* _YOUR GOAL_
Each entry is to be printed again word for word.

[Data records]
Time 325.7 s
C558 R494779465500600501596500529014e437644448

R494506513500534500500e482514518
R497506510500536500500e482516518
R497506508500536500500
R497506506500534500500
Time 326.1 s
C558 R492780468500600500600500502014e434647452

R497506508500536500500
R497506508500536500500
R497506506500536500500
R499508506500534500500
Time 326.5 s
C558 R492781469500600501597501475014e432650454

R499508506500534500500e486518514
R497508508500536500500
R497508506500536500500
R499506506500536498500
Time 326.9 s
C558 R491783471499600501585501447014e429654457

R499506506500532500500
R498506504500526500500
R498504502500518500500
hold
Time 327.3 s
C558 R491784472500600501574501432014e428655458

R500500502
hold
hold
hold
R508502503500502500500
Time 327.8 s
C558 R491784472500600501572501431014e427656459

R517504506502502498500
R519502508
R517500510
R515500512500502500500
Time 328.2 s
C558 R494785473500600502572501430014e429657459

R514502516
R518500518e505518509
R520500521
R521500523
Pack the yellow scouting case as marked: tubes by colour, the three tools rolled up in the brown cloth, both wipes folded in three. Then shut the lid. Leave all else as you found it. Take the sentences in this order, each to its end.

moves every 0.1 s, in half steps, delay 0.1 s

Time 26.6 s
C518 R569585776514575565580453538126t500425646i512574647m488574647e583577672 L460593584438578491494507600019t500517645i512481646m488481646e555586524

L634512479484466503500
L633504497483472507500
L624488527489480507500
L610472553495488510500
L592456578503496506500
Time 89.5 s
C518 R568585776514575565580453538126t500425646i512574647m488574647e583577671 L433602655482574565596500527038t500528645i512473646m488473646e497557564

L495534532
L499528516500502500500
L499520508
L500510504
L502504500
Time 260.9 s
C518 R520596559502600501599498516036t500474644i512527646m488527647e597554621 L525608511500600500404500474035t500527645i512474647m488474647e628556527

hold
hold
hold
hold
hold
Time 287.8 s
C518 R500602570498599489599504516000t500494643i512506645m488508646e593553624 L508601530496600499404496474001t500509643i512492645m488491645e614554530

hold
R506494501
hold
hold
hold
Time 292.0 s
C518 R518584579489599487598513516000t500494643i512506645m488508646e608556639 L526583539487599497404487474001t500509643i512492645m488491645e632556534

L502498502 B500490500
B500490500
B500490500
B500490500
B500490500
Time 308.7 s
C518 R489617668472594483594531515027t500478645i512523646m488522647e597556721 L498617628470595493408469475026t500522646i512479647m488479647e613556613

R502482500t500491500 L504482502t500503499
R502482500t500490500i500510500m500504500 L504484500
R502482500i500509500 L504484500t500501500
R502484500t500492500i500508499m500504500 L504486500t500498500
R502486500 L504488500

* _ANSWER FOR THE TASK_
Time 325.7 s
C558 R494779465500600501596500529014e437644448

R494506513500534500500e482514518
R497506510500536500500e482516518
R497506508500536500500
R497506506500534500500
Time 326.1 s
C558 R492780468500600500600500502014e434647452

R497506508500536500500
R497506508500536500500
R497506506500536500500
R499508506500534500500
Time 326.5 s
C558 R492781469500600501597501475014e432650454

R499508506500534500500e486518514
R497508508500536500500
R497508506500536500500
R499506506500536498500
Time 326.9 s
C558 R491783471499600501585501447014e429654457

R499506506500532500500
R498506504500526500500
R498504502500518500500
hold
Time 327.3 s
C558 R491784472500600501574501432014e428655458

R500500502
hold
hold
hold
R508502503500502500500
Time 327.8 s
C558 R491784472500600501572501431014e427656459

R517504506502502498500
R519502508
R517500510
R515500512500502500500
Time 328.2 s
C558 R494785473500600502572501430014e429657459

R514502516
R518500518e505518509
R520500521
R521500523
Pack the yellow scouting case as marked: tubes by colour, the three tools rolled up in the brown cloth, both wipes folded in three. Then shut the lid. Leave all else as you found it. Take the sentences in this order, each to its end.

moves every 0.1 s, in half steps, delay 0.1 s

Time 26.6 s
C518 R569585776514575565580453538126t500425646i512574647m488574647e583577672 L460593584438578491494507600019t500517645i512481646m488481646e555586524

L634512479484466503500
L633504497483472507500
L624488527489480507500
L610472553495488510500
L592456578503496506500
Time 89.5 s
C518 R568585776514575565580453538126t500425646i512574647m488574647e583577671 L433602655482574565596500527038t500528645i512473646m488473646e497557564

L495534532
L499528516500502500500
L499520508
L500510504
L502504500
Time 260.9 s
C518 R520596559502600501599498516036t500474644i512527646m488527647e597554621 L525608511500600500404500474035t500527645i512474647m488474647e628556527

hold
hold
hold
hold
hold
Time 287.8 s
C518 R500602570498599489599504516000t500494643i512506645m488508646e593553624 L508601530496600499404496474001t500509643i512492645m488491645e614554530

hold
R506494501
hold
hold
hold
Time 292.0 s
C518 R518584579489599487598513516000t500494643i512506645m488508646e608556639 L526583539487599497404487474001t500509643i512492645m488491645e632556534

L502498502 B500490500
B500490500
B500490500
B500490500
B500490500
Time 308.7 s
C518 R489617668472594483594531515027t500478645i512523646m488522647e597556721 L498617628470595493408469475026t500522646i512479647m488479647e613556613

R502482500t500491500 L504482502t500503499
R502482500t500490500i500510500m500504500 L504484500
R502482500i500509500 L504484500t500501500
R502484500t500492500i500508499m500504500 L504486500t500498500
R502486500 L504488500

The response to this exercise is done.